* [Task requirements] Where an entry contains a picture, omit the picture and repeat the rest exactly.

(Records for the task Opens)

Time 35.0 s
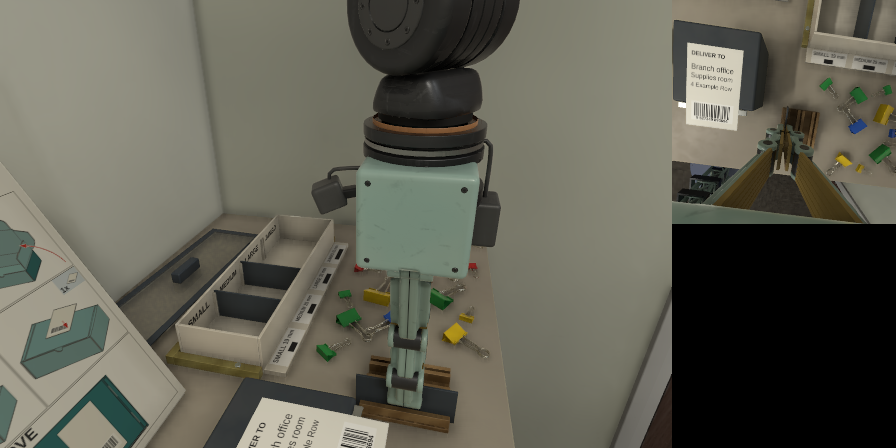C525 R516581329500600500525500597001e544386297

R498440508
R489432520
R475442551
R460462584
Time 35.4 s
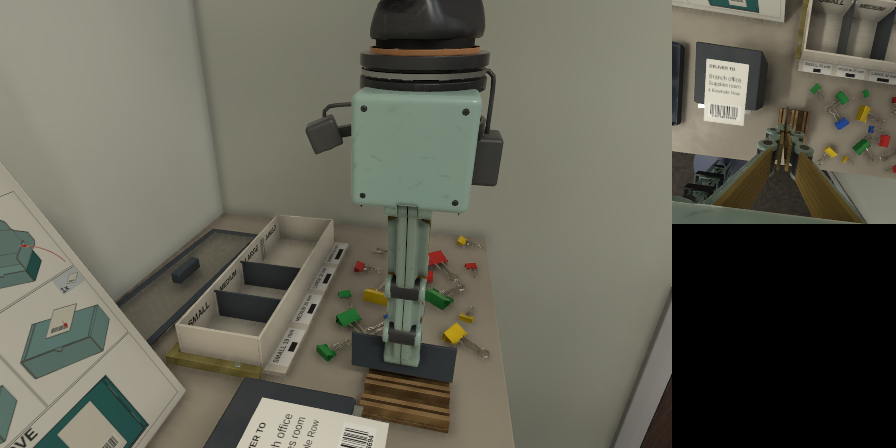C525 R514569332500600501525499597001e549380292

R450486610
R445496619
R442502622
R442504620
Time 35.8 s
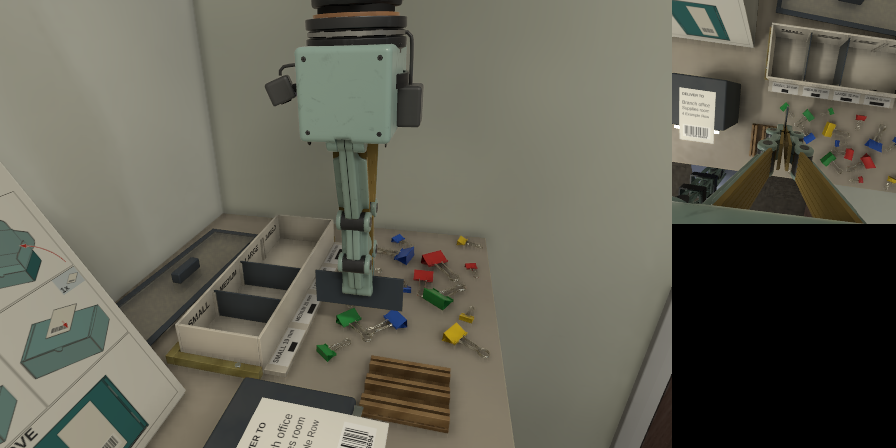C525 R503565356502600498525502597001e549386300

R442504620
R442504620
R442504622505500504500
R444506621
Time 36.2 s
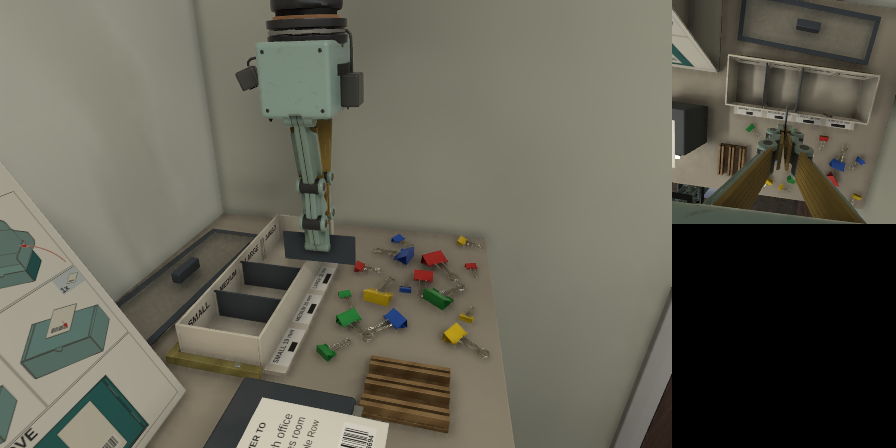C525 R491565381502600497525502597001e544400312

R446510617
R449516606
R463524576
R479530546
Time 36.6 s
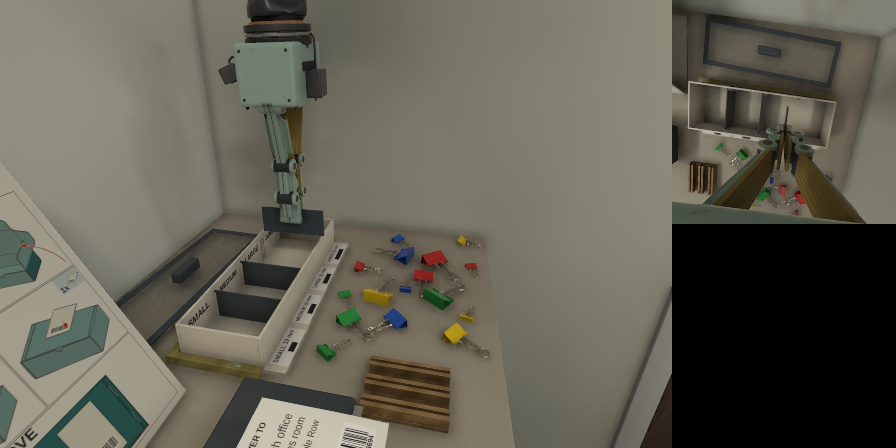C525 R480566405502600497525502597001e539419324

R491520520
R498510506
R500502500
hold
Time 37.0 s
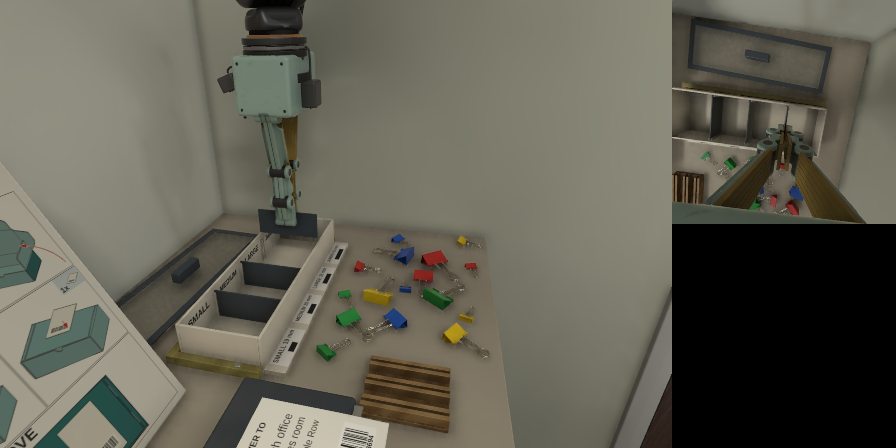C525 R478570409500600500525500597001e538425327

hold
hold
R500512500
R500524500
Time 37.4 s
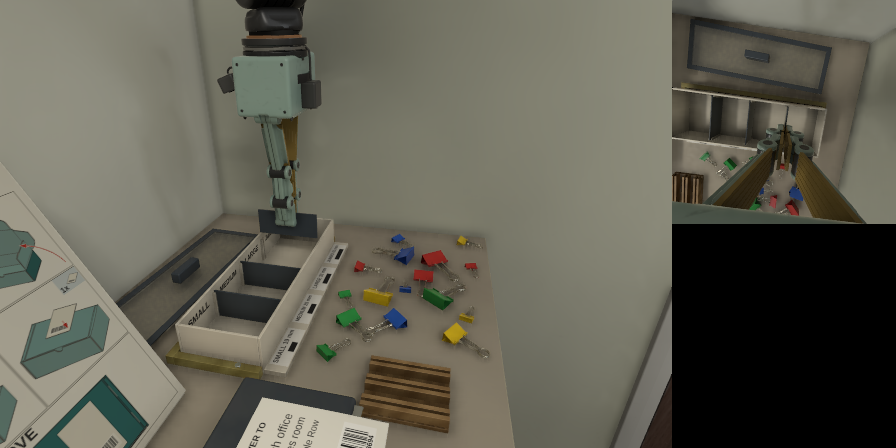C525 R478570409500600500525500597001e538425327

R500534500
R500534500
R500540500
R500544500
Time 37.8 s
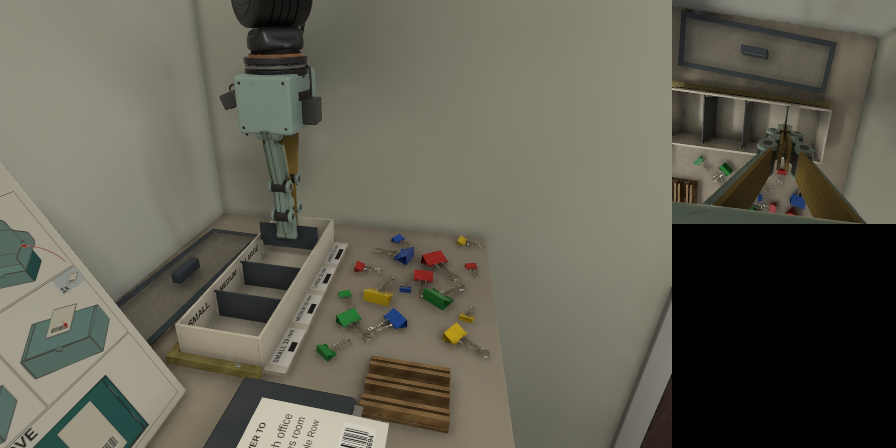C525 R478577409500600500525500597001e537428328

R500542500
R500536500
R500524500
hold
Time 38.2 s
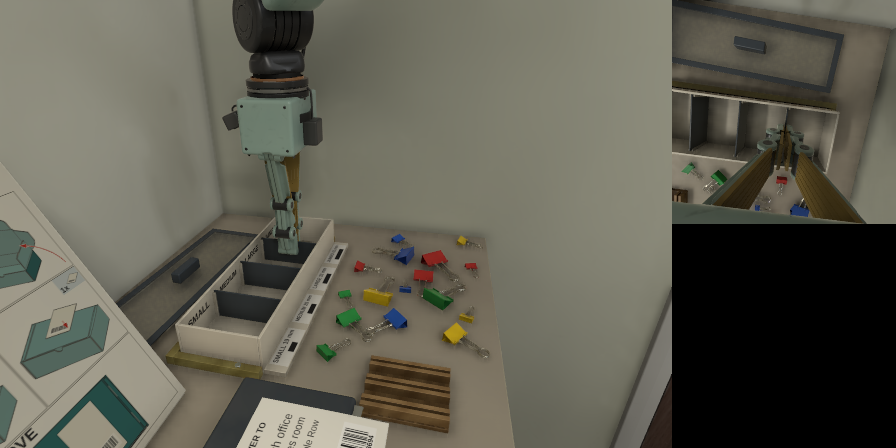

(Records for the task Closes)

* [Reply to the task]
Time 35.0 s
C525 R516581329500600500525500597001e544386297

R498440508
R489432520
R475442551
R460462584
Time 35.4 s
C525 R514569332500600501525499597001e549380292

R450486610
R445496619
R442502622
R442504620
Time 35.8 s
C525 R503565356502600498525502597001e549386300

R442504620
R442504620
R442504622505500504500
R444506621
Time 36.2 s
C525 R491565381502600497525502597001e544400312

R446510617
R449516606
R463524576
R479530546
Time 36.6 s
C525 R480566405502600497525502597001e539419324

R491520520
R498510506
R500502500
hold
Time 37.0 s
C525 R478570409500600500525500597001e538425327

hold
hold
R500512500
R500524500
Time 37.4 s
C525 R478570409500600500525500597001e538425327

R500534500
R500534500
R500540500
R500544500
Time 37.8 s
C525 R478577409500600500525500597001e537428328

R500542500
R500536500
R500524500
hold
Time 38.2 s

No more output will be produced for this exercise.